Author Contributions
I.C. conceived this work. A.C.O. and M.G.L. analyzed the data. A.C.O. wrote the first version of the draft. A.C.O., I.C., M.G.L. critically reviewed and contributed to the final version of the paper.
Supplementary Material
Table S1. Samples used in the analyses, including accession numbers and the main phylogenetic lineage
Table S2. Classification of genes in the five main categories defined in the main results
Table S3. Classification of the antigens/epitopes studied, including the categories proposed for each of the features and the lineages in which they show differential trajectories.
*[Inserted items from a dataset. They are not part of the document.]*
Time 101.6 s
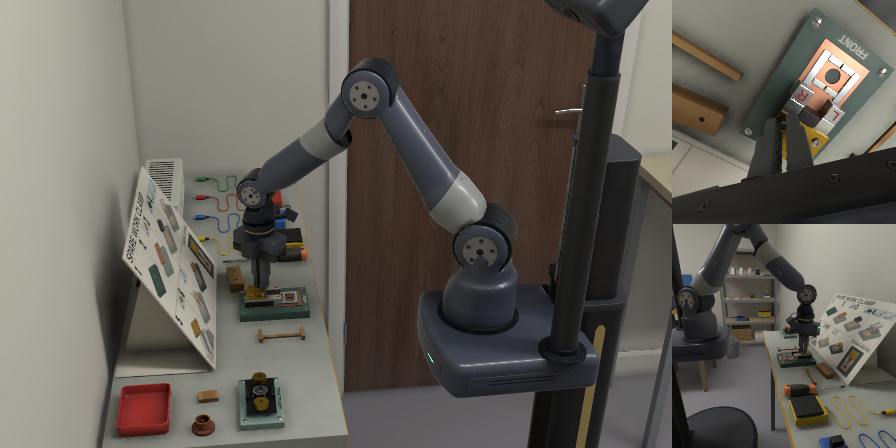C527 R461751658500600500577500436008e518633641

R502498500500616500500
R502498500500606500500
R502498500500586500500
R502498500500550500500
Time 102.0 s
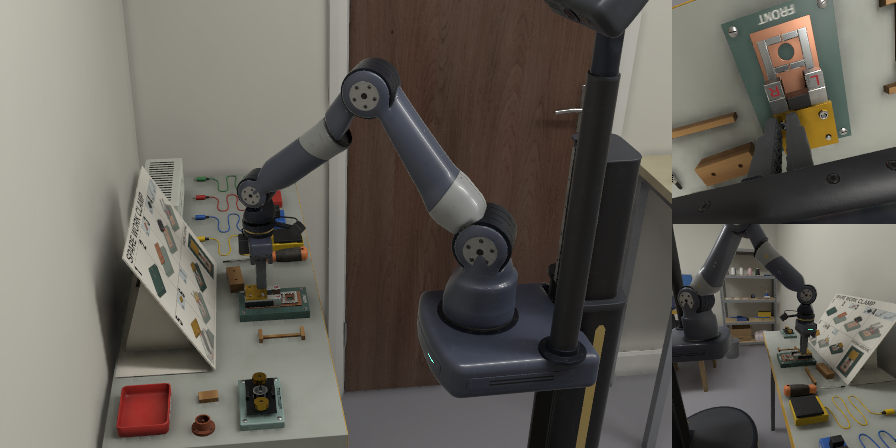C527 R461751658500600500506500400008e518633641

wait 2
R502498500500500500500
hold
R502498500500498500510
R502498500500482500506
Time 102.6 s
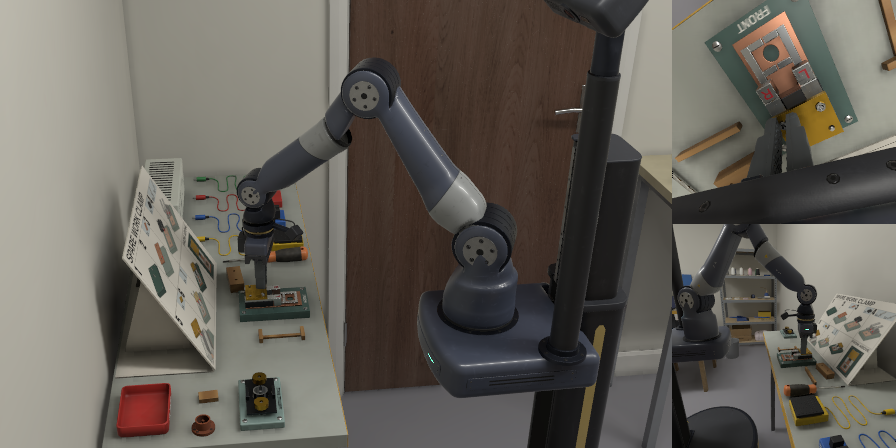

Table S4. P-values of the computational models generated - Genes marked in yellow display significant values, probably due to phylogenetic markers.
Table S5. Homoplastic variants called in the intergenic regions analyzed.
Table S6. 123 intergenic regions that exhibited pI/pS values that are outliers of the genomic pI/pS distribution. Observed and expected mutations in the intergenic regions, probability of observing SNPs by chance (Poisson distribution), and the pI/pS calculated are shown.
Table S7. Genomic regions not considered for analysis.
Data S1. Plots of all trajectories calculated.
Acknowledgments
This project received funding from the European Research Council (ERC) under the European Union’s Horizon 2020 research and innovation program (Grant agreement No. 101001038 (TB-RECONNECT)). In addition, this work was funded by projects PID2019-104477RB-I00 from Ministerio de Ciencia (Spanish Government) and AICO/2018/113 from Generalitat Valenciana.